Through her work with radicalised women, Nava tells of the power of the violent online content.
The violent videos that much of the public associates with groups like
IS were not only a major part of the mother’s indoctrination, but that
of their children. Women would often force their children to watch these
videos in order to “prepare” them for the holy war that awaited them,
Nava said.
Group think
Coupled with the violent holy war message was that of togetherness and
camaraderie. Members became part of a group with a higher purpose; one
that cared and looked after each other and held an unbreakable
solidarity.
This sense of belonging is a common trait of most terrorists, social and organisational psychology professor Alex Haslam told Asian Correspondent.
“Terrorist are often portrayed as lone wolves who are doing this on
their own and have become unhinged in some way, like they have a very
dark, perverted personality or personal story. Whereas the reality is,
it’s always a group process,” said the University of Queensland
academic.
“It’s always about some ‘us’ that’s being mobilised and perceived to be being advanced through this action.”
In the case of Surabaya, Puji and her family were very much ingrained in
the group process, despite her neighbours and friends having no
suggestion of their extremist beliefs. Puji’s husband, Dita, was
believed to be leader of a chapter of local IS-linked terror group,
Jamaah Ansharut Daulah.
All three of the families that took part in the May 13 – 14 bombings
were members of the same religious study group. According to police,
they met every Sunday to study Islam and watch jihadist films.
Football supporters from East Java hold a vigil for victims of the
suicide bomb attacks in Surabaya at a city park in Jakarta, Indonesia,
May 14, 2018. Source: Reuters/Willy Kurniawan
“If it’s just isolated people who have these views, they probably won’t
do very much. But once they feel that they’re part of some sort of
movement, and have access to material and resources within that
movement, then it becomes easier,” Haslam explains.
“In a practical sense, you can get more information. But, more
particularly, there’s a psychological sense that you get a sense of your
own righteousness.”
This sense of belonging and solidarity within a group makes the family unit a logical next step for co-radicalisation.
Radicalising the family
While mother-child terrorist acts are a rare phenomenon, terrorists
undertaking violent attacks alongside family members are not.

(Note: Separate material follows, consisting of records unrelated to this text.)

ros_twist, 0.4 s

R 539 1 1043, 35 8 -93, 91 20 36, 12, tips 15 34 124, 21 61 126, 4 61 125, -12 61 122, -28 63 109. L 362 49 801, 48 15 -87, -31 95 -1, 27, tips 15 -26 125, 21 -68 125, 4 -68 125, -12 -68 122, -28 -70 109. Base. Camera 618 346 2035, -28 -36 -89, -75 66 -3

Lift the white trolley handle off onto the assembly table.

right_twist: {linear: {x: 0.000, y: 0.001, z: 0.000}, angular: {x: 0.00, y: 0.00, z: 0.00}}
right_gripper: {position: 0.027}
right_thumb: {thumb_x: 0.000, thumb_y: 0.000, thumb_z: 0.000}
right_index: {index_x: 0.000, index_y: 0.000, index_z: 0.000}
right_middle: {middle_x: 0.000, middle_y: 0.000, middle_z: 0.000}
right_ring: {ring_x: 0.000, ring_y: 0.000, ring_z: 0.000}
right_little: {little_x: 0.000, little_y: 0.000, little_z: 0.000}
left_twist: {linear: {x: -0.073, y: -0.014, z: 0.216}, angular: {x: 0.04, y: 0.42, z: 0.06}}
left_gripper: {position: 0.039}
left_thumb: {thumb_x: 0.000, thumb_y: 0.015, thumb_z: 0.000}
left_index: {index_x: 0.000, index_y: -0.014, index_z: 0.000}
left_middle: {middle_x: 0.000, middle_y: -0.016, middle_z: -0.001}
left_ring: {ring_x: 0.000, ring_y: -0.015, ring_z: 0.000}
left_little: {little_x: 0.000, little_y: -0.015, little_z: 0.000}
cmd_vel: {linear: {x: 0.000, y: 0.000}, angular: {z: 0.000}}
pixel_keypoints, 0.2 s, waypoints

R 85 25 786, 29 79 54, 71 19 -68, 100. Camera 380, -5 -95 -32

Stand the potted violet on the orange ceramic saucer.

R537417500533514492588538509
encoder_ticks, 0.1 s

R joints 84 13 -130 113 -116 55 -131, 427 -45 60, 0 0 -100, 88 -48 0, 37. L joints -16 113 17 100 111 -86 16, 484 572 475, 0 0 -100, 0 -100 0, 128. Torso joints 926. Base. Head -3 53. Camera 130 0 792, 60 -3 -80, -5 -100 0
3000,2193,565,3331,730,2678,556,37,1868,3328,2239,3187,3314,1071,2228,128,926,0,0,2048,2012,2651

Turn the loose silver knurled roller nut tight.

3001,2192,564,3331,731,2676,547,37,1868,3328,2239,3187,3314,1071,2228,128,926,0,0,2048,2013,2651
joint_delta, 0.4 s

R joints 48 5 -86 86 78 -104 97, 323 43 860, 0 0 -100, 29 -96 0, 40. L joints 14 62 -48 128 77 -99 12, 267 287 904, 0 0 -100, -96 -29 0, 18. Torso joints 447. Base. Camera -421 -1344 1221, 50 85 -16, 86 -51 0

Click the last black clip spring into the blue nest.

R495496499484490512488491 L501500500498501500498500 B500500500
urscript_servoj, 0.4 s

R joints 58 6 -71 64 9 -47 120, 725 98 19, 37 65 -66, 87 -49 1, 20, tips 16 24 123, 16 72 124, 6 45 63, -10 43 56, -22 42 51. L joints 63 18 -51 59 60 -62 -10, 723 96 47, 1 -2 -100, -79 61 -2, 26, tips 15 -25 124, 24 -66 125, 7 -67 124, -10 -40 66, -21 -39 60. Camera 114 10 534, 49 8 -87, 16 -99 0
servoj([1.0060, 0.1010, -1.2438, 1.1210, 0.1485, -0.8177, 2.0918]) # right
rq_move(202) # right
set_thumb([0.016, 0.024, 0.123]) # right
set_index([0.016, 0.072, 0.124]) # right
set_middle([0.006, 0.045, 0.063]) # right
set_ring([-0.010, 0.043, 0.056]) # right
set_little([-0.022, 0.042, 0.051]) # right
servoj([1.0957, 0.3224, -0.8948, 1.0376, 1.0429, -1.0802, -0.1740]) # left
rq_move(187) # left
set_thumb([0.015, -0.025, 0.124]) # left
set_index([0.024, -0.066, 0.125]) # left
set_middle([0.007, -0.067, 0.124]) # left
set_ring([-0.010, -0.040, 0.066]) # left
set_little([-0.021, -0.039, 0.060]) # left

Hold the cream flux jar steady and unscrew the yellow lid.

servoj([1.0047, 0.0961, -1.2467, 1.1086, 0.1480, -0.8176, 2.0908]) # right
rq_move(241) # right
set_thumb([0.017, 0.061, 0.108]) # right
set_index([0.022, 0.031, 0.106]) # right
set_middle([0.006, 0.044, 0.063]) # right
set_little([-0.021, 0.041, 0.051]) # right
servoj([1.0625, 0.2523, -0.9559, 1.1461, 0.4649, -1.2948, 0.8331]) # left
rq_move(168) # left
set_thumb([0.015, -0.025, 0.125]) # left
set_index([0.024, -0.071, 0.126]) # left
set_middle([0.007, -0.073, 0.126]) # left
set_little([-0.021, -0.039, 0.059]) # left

Given the hardships and risks associated with radical activism, one
would suspect that jihadis would seek to shield their family members
from harm. But there are numerous examples of terrorists turning to
their spouses and extended families – and now, it appears, their
children – for recruits, either as homegrown terrorists or as foreign
fighters.
A report by
Mohammed Hafez, a specialist in Islamist movements, political
militancy, and violent radicalisation, shows there are countless
examples throughout recent history.
A study on the Italian Red Brigades in the 1970s and 80s found almost 25
percent of the militants “had at least one relative, usually husband or
wife, brother or sister” in the movement.
More recently, the 2015 San Bernadino shooters were husband and wife;
six of the 19 hijackers in 9/11 were brothers; the Boston bombings were
perpetrated by the Tsarnaev brothers; the Charlie Hebdo massacre, the
Kouachi brothers; and the Paris attacks by the Abdeslam brothers.
The insular nature of the family unit makes co-radicalisation easy and combatting it incredibly difficult.
“It’s no longer only about men,” says Nava. “The programmes need to engage with their wives and their children.”
NGOs and government groups are beginning to do this in Indonesia. Dete’s
group SeRVE Indonesi is running working groups with vulnerable women
that aims to socialise and empower them to break free of the radicalised
dogma. Women are trained to then take that message to others they
suspect are susceptible to extremist messaging or whose husbands are
involved in with extremist groups.
But that only works for those who have been identified, says Nava. The
secretive and cunning nature of many people’s radicalisation means some
threats are much harder to target.
“For those sympathisers who are not even active online, who keep it very, very secret, there really isn’t anything we can do.”